US 12,079,311 B2
AI-enhanced data labeling
Carlos Andres Esteva, Mountain View, CA (US); and Douwe Stefan van der Wal, Amsterdam (NL)
Assigned to Salesforce, Inc., San Francisco, CA (US)
Filed by Salesforce, Inc., San Francisco, CA (US)
Filed on Jan. 8, 2021, as Appl. No. 17/145,123.
Prior Publication US 2022/0222484 A1, Jul. 14, 2022
Int. Cl. G06T 7/11 (2017.01); G06F 18/214 (2023.01); G06F 18/2413 (2023.01); G06F 18/40 (2023.01); G06N 3/08 (2023.01); G06T 7/00 (2017.01); G06V 10/25 (2022.01); G06V 10/40 (2022.01)

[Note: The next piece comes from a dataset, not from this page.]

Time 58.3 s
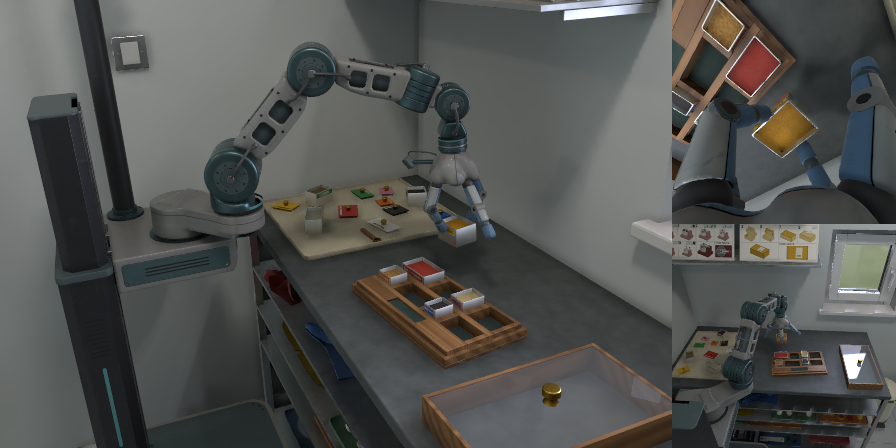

CPC G06F 18/2413 (2023.01) [G06F 18/214 (2023.01); G06F 18/40 (2023.01); G06N 3/08 (2013.01); G06T 7/0012 (2013.01); G06T 7/11 (2017.01); G06V 10/25 (2022.01); G06V 10/40 (2022.01); G06T 2207/20081 (2013.01); G06T 2207/20084 (2013.01); G06T 2207/30024 (2013.01); G06V 2201/03 (2022.01)] 20 Claims
OG exemplary drawing
 
1. A method for computer-assisted annotation of image data corresponding to an image comprising one or more biological structures, the method comprising:
segmenting, by a machine-learned segmentation model, the image data into image portions, wherein each of the image portions comprise at least one of the one or more biological structures, by:
selecting, based on a stain type that the at least one of the one or more biological structures in the image is stained with, the machine-learned segmentation model from a plurality of available models,
wherein the machine-learned segmentation model is trained using a supervised learning technique with one or more manually segmented images; and
applying the selected machine-learned segmentation model to the image data to identify the image portions;
receiving user-generated labels for a first subset of the image portions while user-generated labels for a second subset of the image portions are unavailable;
training a machine-learned classifier using the labeled first subset of the image portions;
applying the machine-learned classifier trained using the first subset of the image portions to a second subset of the image portions to generate recommended labels for at least some of the second subset of the image portions,
wherein the second subset of the image portions and the first subset of the image portions belong to the same image;
labeling the second subset of the image portions based on user input accepting the recommended labels without user-generated labels for the second subset of the image portions; and
in response to a threshold number of the second subset of the image portions being labeled, retraining the machine-learned classifier using the labeled second subset of the image portions that are labeled by the recommended labels directly generated by the trained machine-learned classifier and accepted by the user input without user-generated labels for the second subset of the image portions.